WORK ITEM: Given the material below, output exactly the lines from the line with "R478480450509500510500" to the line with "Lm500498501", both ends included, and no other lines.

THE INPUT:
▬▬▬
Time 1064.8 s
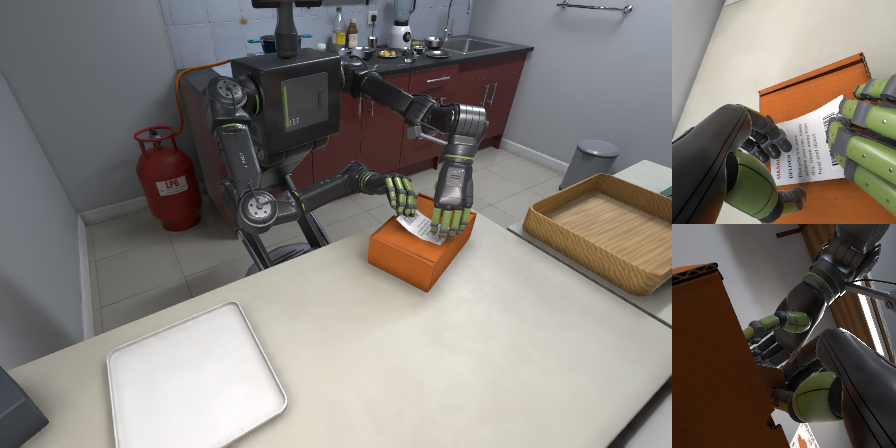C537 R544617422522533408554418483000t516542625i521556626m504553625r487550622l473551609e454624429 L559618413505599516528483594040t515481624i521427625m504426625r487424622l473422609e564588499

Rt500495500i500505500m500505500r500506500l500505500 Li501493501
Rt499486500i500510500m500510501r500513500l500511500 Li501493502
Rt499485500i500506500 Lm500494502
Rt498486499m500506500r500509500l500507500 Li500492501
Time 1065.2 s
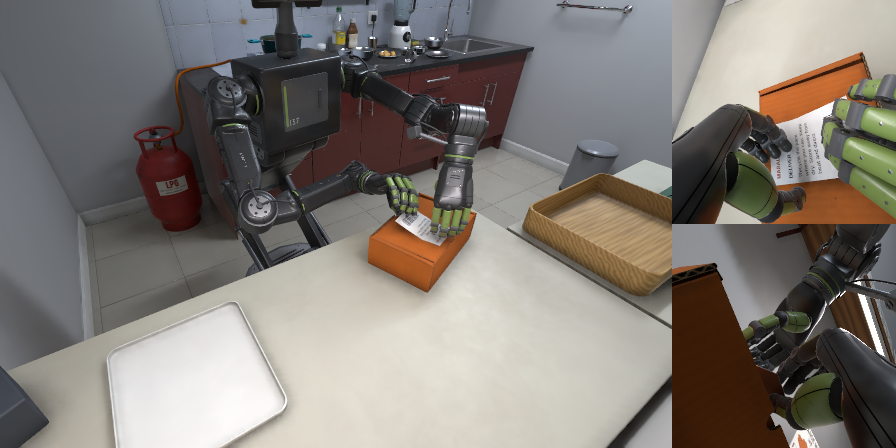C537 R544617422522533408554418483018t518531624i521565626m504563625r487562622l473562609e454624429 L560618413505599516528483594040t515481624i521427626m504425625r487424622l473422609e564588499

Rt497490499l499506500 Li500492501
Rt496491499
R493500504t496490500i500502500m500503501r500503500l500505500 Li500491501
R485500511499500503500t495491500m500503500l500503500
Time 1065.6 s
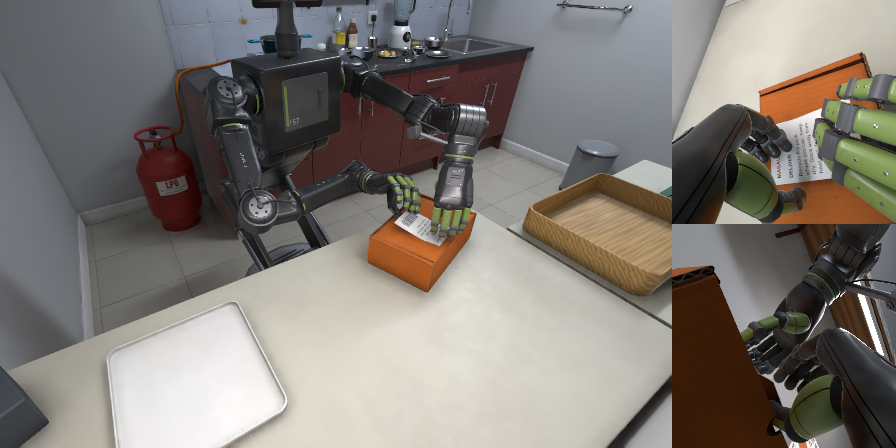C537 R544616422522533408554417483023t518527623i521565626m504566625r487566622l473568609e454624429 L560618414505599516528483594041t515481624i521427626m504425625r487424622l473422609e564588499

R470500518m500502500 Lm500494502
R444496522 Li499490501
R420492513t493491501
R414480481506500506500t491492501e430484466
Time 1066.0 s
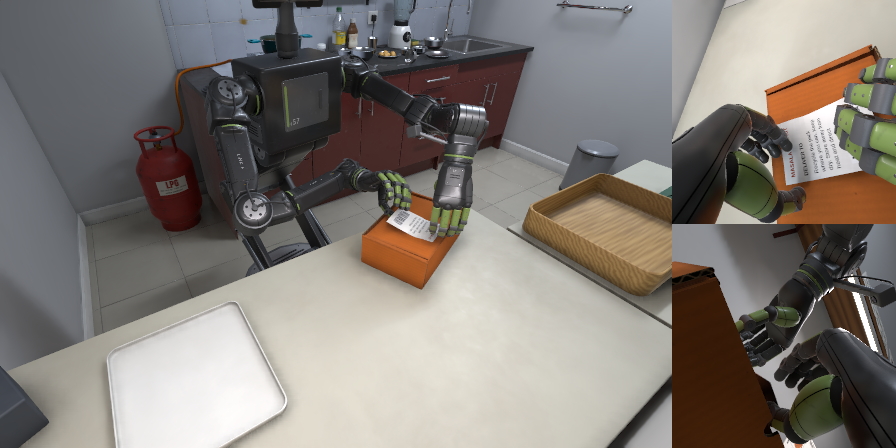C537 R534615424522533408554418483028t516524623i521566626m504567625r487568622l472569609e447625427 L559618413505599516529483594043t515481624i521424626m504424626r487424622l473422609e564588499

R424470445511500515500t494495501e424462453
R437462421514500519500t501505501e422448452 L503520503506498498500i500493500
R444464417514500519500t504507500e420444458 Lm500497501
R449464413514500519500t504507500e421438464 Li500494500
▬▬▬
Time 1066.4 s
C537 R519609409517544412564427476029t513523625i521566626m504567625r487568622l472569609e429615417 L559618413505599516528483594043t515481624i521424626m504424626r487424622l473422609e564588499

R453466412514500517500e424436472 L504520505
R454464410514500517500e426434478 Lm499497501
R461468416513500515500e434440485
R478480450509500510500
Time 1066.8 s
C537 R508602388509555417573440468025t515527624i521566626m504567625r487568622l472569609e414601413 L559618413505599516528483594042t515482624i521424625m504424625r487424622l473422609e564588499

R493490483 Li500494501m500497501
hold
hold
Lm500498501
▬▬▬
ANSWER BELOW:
R478480450509500510500
Time 1066.8 s
C537 R508602388509555417573440468025t515527624i521566626m504567625r487568622l472569609e414601413 L559618413505599516528483594042t515482624i521424625m504424625r487424622l473422609e564588499

R493490483 Li500494501m500497501
hold
hold
Lm500498501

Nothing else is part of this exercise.